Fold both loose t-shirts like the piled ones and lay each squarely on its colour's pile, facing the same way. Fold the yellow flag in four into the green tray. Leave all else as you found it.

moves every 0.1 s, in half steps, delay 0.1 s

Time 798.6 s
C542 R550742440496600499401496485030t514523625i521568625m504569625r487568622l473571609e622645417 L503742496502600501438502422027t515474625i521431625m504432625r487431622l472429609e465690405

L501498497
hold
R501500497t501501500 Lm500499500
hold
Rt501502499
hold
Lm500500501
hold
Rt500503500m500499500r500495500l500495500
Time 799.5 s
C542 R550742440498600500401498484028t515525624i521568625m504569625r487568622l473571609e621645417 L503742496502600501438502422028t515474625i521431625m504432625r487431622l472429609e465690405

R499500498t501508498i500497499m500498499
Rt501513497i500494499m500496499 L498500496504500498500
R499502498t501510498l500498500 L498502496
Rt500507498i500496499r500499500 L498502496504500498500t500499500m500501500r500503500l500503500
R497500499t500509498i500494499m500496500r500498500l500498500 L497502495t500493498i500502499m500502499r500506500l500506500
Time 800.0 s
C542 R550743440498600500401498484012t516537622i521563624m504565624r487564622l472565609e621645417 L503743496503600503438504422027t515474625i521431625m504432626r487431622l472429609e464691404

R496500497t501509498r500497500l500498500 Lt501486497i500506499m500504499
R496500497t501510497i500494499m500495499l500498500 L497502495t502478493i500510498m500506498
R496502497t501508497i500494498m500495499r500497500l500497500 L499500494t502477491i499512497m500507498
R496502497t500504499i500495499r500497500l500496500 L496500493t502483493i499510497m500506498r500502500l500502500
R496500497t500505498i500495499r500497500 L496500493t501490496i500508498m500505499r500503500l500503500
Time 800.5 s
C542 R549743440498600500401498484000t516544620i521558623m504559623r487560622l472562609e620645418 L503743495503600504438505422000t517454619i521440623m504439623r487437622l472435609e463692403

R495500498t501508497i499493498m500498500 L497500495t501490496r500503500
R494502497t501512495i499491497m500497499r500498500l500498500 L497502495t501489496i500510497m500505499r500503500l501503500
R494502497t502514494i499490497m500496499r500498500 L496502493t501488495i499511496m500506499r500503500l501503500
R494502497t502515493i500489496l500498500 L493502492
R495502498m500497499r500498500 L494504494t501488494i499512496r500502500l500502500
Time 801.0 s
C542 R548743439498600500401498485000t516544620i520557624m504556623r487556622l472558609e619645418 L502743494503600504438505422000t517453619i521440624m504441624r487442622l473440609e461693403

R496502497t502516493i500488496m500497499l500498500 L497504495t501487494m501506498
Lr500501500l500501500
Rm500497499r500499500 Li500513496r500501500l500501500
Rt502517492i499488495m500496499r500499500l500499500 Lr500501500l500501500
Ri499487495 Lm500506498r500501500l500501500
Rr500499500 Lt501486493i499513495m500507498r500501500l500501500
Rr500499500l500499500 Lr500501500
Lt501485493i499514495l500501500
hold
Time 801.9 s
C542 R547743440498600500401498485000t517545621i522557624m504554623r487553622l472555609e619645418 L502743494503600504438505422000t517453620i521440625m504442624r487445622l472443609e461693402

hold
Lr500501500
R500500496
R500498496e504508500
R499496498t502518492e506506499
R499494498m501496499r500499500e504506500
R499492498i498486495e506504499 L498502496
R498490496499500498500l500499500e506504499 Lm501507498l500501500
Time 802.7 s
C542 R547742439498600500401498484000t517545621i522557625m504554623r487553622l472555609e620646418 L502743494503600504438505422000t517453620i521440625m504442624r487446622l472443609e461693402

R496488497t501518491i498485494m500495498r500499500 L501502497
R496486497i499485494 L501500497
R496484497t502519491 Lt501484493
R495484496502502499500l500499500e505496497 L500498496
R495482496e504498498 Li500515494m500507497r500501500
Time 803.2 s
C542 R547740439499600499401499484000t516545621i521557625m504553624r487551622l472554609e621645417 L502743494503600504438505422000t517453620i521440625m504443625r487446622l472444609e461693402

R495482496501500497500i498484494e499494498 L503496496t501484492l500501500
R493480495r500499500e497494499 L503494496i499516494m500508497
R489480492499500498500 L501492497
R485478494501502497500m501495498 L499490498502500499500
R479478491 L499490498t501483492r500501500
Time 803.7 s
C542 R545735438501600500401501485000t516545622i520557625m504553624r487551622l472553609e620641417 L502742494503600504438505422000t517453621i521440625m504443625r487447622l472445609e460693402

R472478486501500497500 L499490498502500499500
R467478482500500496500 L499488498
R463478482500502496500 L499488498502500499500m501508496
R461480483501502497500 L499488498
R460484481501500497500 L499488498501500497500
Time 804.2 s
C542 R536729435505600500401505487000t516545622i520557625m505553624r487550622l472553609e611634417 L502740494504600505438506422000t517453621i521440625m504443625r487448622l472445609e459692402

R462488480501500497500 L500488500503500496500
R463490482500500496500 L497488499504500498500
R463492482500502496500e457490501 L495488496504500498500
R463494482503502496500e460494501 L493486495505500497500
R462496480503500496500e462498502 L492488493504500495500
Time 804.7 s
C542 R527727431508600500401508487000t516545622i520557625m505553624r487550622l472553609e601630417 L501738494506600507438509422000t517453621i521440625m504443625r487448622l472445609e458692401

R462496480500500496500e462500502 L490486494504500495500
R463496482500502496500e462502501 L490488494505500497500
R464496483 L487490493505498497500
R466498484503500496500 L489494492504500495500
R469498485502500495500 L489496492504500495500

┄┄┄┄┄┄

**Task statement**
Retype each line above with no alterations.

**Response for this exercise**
Fold both loose t-shirts like the piled ones and lay each squarely on its colour's pile, facing the same way. Fold the yellow flag in four into the green tray. Leave all else as you found it.

moves every 0.1 s, in half steps, delay 0.1 s

Time 798.6 s
C542 R550742440496600499401496485030t514523625i521568625m504569625r487568622l473571609e622645417 L503742496502600501438502422027t515474625i521431625m504432625r487431622l472429609e465690405

L501498497
hold
R501500497t501501500 Lm500499500
hold
Rt501502499
hold
Lm500500501
hold
Rt500503500m500499500r500495500l500495500
Time 799.5 s
C542 R550742440498600500401498484028t515525624i521568625m504569625r487568622l473571609e621645417 L503742496502600501438502422028t515474625i521431625m504432625r487431622l472429609e465690405

R499500498t501508498i500497499m500498499
Rt501513497i500494499m500496499 L498500496504500498500
R499502498t501510498l500498500 L498502496
Rt500507498i500496499r500499500 L498502496504500498500t500499500m500501500r500503500l500503500
R497500499t500509498i500494499m500496500r500498500l500498500 L497502495t500493498i500502499m500502499r500506500l500506500
Time 800.0 s
C542 R550743440498600500401498484012t516537622i521563624m504565624r487564622l472565609e621645417 L503743496503600503438504422027t515474625i521431625m504432626r487431622l472429609e464691404

R496500497t501509498r500497500l500498500 Lt501486497i500506499m500504499
R496500497t501510497i500494499m500495499l500498500 L497502495t502478493i500510498m500506498
R496502497t501508497i500494498m500495499r500497500l500497500 L499500494t502477491i499512497m500507498
R496502497t500504499i500495499r500497500l500496500 L496500493t502483493i499510497m500506498r500502500l500502500
R496500497t500505498i500495499r500497500 L496500493t501490496i500508498m500505499r500503500l500503500
Time 800.5 s
C542 R549743440498600500401498484000t516544620i521558623m504559623r487560622l472562609e620645418 L503743495503600504438505422000t517454619i521440623m504439623r487437622l472435609e463692403

R495500498t501508497i499493498m500498500 L497500495t501490496r500503500
R494502497t501512495i499491497m500497499r500498500l500498500 L497502495t501489496i500510497m500505499r500503500l501503500
R494502497t502514494i499490497m500496499r500498500 L496502493t501488495i499511496m500506499r500503500l501503500
R494502497t502515493i500489496l500498500 L493502492
R495502498m500497499r500498500 L494504494t501488494i499512496r500502500l500502500
Time 801.0 s
C542 R548743439498600500401498485000t516544620i520557624m504556623r487556622l472558609e619645418 L502743494503600504438505422000t517453619i521440624m504441624r487442622l473440609e461693403

R496502497t502516493i500488496m500497499l500498500 L497504495t501487494m501506498
Lr500501500l500501500
Rm500497499r500499500 Li500513496r500501500l500501500
Rt502517492i499488495m500496499r500499500l500499500 Lr500501500l500501500
Ri499487495 Lm500506498r500501500l500501500
Rr500499500 Lt501486493i499513495m500507498r500501500l500501500
Rr500499500l500499500 Lr500501500
Lt501485493i499514495l500501500
hold
Time 801.9 s
C542 R547743440498600500401498485000t517545621i522557624m504554623r487553622l472555609e619645418 L502743494503600504438505422000t517453620i521440625m504442624r487445622l472443609e461693402

hold
Lr500501500
R500500496
R500498496e504508500
R499496498t502518492e506506499
R499494498m501496499r500499500e504506500
R499492498i498486495e506504499 L498502496
R498490496499500498500l500499500e506504499 Lm501507498l500501500
Time 802.7 s
C542 R547742439498600500401498484000t517545621i522557625m504554623r487553622l472555609e620646418 L502743494503600504438505422000t517453620i521440625m504442624r487446622l472443609e461693402

R496488497t501518491i498485494m500495498r500499500 L501502497
R496486497i499485494 L501500497
R496484497t502519491 Lt501484493
R495484496502502499500l500499500e505496497 L500498496
R495482496e504498498 Li500515494m500507497r500501500
Time 803.2 s
C542 R547740439499600499401499484000t516545621i521557625m504553624r487551622l472554609e621645417 L502743494503600504438505422000t517453620i521440625m504443625r487446622l472444609e461693402

R495482496501500497500i498484494e499494498 L503496496t501484492l500501500
R493480495r500499500e497494499 L503494496i499516494m500508497
R489480492499500498500 L501492497
R485478494501502497500m501495498 L499490498502500499500
R479478491 L499490498t501483492r500501500
Time 803.7 s
C542 R545735438501600500401501485000t516545622i520557625m504553624r487551622l472553609e620641417 L502742494503600504438505422000t517453621i521440625m504443625r487447622l472445609e460693402

R472478486501500497500 L499490498502500499500
R467478482500500496500 L499488498
R463478482500502496500 L499488498502500499500m501508496
R461480483501502497500 L499488498
R460484481501500497500 L499488498501500497500
Time 804.2 s
C542 R536729435505600500401505487000t516545622i520557625m505553624r487550622l472553609e611634417 L502740494504600505438506422000t517453621i521440625m504443625r487448622l472445609e459692402

R462488480501500497500 L500488500503500496500
R463490482500500496500 L497488499504500498500
R463492482500502496500e457490501 L495488496504500498500
R463494482503502496500e460494501 L493486495505500497500
R462496480503500496500e462498502 L492488493504500495500
Time 804.7 s
C542 R527727431508600500401508487000t516545622i520557625m505553624r487550622l472553609e601630417 L501738494506600507438509422000t517453621i521440625m504443625r487448622l472445609e458692401

R462496480500500496500e462500502 L490486494504500495500
R463496482500502496500e462502501 L490488494505500497500
R464496483 L487490493505498497500
R466498484503500496500 L489494492504500495500
R469498485502500495500 L489496492504500495500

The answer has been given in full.